3. Emma: E estas é uma das produções mais aesthetic que eu já. Faz-me lembrar muito Maria Antonieta, pelo figurino, pelos cenários, pela irreverência de cada detalhe. A adorada dramédia de Jane Austen ganha, aqui, uma adaptação mais jovial, mas tão engraçada como nunca, com Anya Taylor no papel principal. Por falar nesta atriz, ela esteve em alta em 2020, e não há dúvidas que será uma das grandes atrizes desta geração, ao lado de nomes como Saoirse Ronan, Chloe Grace Moretz, entre outras (também falei do filme aqui).


4. Parasite: Uma grande falha minha como amante de cinema, mas eu não conhecia o realizador Joon-ho Bong, responsável por esta grande produção - uma falha que pretendo corrigir com mais filmes do mesmo. Anyway, "Parasite" foi mais um dos grandes sucessos dele, tão bom que nem vou descrever a sinopse para, caso ainda não o tenham visto, fazerem-no de mente a aberta e deixarem-se ser surpreendidos. As únicas coisas que posso dizer é que é rico em personagens muito intrigantes e toda a trama é muito perturbadora.


5. Variações: Já algum tempo que eu não adorava tanto um filme português como "Variações". Em primeiro lugar, a aesthetic do trailer elevou as expetativas ao máximo, estava mesmo à altura de um trailer estrangeiro! Numa produção musical bem ao estilo de "Bohemian Rhapsody" (mas, ao mesmo tempo, bem à portuguesa), é aqui retratado um dos artistas portugueses mais irreverentes de sempre, António Variações. É a prova que, quando querem, os realizadores portugueses conseguem fazer produções cuidadas, sem cair em exageros nem clichés.


6. Escape Room: Eu e o meu namorado temos um fascínio partilhado por Escape Rooms, e ideias não nos faltavam para criar as nossas, que seriam empresas mesmo lucrativas se tivéssemos o dinheiro necessário para as pôr em prática. Portanto, óbvio que iríamos ver este filmes juntos (na altura, ele já o estava a ver pela segunda vez, com um ar malicioso por já saber tudo o que iria acontecer). Não se deixem enganar pela pontuação fraquinha que "Escape Room" tem nos Rotten Tomatoes (50% apenas, que ultraje!), este é um thriller psicológico daqueles inquietantes. O enredo consiste em 6 desconhecidos aventureiros que aceitam o desafio de uma experiência imersiva numa escape room em troca de 1 milhão de dólares - só não sabiam o quão imersiva seria mesmo. 

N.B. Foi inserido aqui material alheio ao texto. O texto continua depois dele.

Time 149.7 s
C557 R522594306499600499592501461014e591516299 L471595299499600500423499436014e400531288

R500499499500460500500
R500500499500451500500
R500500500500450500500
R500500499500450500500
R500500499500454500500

7. Mulan: "Mulan" foi o que mais dividiu opiniões em 2020. Se uns (como eu) adoraram, outros odiaram. Os argumentos dos que odiaram é que não fazia em nada lembrar a Mulan da nossa infância - não tinha qualquer cena musical, o Shang de tronco nu (aquilo era pornografia até para as crianças) nem o Mushu. Mas já pensaram que, se calhar, o objetivo era mesmo esse, conhecermos o lado mais maduro da história, que provém diretamente da cultura chinesa? Mulan é o meu filme favorito de infância, todavia até eu reconheço que tem demasiados elementos ocidentais. Aqui conhecemos a verdadeira lenda chinesa de Mulan, que se sacrificou para a guerra em honra da família, mesmo acima da do próprio país, e muito para além da fama ou do romance. Para os fãs da animação da Disney, não se preocupem, existem muitos diálogos e melodias escondidas (entre elas, uma versão ainda mais arrebatadora de "Reflection") Existe espaço para as duas produções coexistirem, uma mais infantil, outra mais adulta - eu falo por mim, agora tenho a minha princesa favorita em duas opções que posso apreciar.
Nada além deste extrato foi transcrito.